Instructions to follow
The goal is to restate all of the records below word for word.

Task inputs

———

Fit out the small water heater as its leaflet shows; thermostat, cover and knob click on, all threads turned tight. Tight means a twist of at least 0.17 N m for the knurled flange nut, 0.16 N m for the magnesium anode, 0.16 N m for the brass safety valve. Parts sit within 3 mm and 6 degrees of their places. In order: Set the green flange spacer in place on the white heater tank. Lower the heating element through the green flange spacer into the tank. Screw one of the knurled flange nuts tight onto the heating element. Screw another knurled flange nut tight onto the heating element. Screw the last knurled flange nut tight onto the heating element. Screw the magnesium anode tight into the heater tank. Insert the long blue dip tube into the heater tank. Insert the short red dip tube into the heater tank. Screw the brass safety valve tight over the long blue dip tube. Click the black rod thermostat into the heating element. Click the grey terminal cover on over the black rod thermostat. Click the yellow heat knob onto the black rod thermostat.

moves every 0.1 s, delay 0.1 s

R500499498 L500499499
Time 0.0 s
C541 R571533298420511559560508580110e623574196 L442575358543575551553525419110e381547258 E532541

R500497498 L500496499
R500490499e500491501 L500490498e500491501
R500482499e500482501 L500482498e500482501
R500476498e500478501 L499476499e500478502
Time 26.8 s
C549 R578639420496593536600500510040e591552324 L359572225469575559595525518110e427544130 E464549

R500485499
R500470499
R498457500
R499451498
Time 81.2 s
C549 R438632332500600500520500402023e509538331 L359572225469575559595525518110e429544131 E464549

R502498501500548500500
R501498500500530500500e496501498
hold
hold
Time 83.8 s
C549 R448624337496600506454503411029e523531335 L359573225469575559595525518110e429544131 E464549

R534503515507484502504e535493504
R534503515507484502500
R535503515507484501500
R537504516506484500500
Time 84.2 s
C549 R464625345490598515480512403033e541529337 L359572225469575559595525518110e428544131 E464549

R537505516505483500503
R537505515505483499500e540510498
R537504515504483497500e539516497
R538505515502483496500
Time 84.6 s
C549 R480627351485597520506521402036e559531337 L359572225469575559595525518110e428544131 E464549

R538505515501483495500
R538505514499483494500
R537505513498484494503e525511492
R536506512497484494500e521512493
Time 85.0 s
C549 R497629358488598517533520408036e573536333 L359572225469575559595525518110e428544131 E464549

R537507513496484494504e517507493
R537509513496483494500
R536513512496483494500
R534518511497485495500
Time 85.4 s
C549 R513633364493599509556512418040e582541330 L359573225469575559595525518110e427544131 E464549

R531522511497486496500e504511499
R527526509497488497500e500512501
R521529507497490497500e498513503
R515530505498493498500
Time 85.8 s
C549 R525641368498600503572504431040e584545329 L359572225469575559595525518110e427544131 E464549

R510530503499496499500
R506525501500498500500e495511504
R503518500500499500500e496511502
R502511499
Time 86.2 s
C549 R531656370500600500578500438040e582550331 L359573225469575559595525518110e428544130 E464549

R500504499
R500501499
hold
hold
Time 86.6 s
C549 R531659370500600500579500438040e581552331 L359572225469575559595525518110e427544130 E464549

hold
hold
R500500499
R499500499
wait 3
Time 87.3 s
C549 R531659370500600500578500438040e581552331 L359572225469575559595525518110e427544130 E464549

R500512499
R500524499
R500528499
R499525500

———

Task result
Fit out the small water heater as its leaflet shows; thermostat, cover and knob click on, all threads turned tight. Tight means a twist of at least 0.17 N m for the knurled flange nut, 0.16 N m for the magnesium anode, 0.16 N m for the brass safety valve. Parts sit within 3 mm and 6 degrees of their places. In order: Set the green flange spacer in place on the white heater tank. Lower the heating element through the green flange spacer into the tank. Screw one of the knurled flange nuts tight onto the heating element. Screw another knurled flange nut tight onto the heating element. Screw the last knurled flange nut tight onto the heating element. Screw the magnesium anode tight into the heater tank. Insert the long blue dip tube into the heater tank. Insert the short red dip tube into the heater tank. Screw the brass safety valve tight over the long blue dip tube. Click the black rod thermostat into the heating element. Click the grey terminal cover on over the black rod thermostat. Click the yellow heat knob onto the black rod thermostat.

moves every 0.1 s, delay 0.1 s

R500499498 L500499499
Time 0.0 s
C541 R571533298420511559560508580110e623574196 L442575358543575551553525419110e381547258 E532541

R500497498 L500496499
R500490499e500491501 L500490498e500491501
R500482499e500482501 L500482498e500482501
R500476498e500478501 L499476499e500478502
Time 26.8 s
C549 R578639420496593536600500510040e591552324 L359572225469575559595525518110e427544130 E464549

R500485499
R500470499
R498457500
R499451498
Time 81.2 s
C549 R438632332500600500520500402023e509538331 L359572225469575559595525518110e429544131 E464549

R502498501500548500500
R501498500500530500500e496501498
hold
hold
Time 83.8 s
C549 R448624337496600506454503411029e523531335 L359573225469575559595525518110e429544131 E464549

R534503515507484502504e535493504
R534503515507484502500
R535503515507484501500
R537504516506484500500
Time 84.2 s
C549 R464625345490598515480512403033e541529337 L359572225469575559595525518110e428544131 E464549

R537505516505483500503
R537505515505483499500e540510498
R537504515504483497500e539516497
R538505515502483496500
Time 84.6 s
C549 R480627351485597520506521402036e559531337 L359572225469575559595525518110e428544131 E464549

R538505515501483495500
R538505514499483494500
R537505513498484494503e525511492
R536506512497484494500e521512493
Time 85.0 s
C549 R497629358488598517533520408036e573536333 L359572225469575559595525518110e428544131 E464549

R537507513496484494504e517507493
R537509513496483494500
R536513512496483494500
R534518511497485495500
Time 85.4 s
C549 R513633364493599509556512418040e582541330 L359573225469575559595525518110e427544131 E464549

R531522511497486496500e504511499
R527526509497488497500e500512501
R521529507497490497500e498513503
R515530505498493498500
Time 85.8 s
C549 R525641368498600503572504431040e584545329 L359572225469575559595525518110e427544131 E464549

R510530503499496499500
R506525501500498500500e495511504
R503518500500499500500e496511502
R502511499
Time 86.2 s
C549 R531656370500600500578500438040e582550331 L359573225469575559595525518110e428544130 E464549

R500504499
R500501499
hold
hold
Time 86.6 s
C549 R531659370500600500579500438040e581552331 L359572225469575559595525518110e427544130 E464549

hold
hold
R500500499
R499500499
wait 3
Time 87.3 s
C549 R531659370500600500578500438040e581552331 L359572225469575559595525518110e427544130 E464549

R500512499
R500524499
R500528499
R499525500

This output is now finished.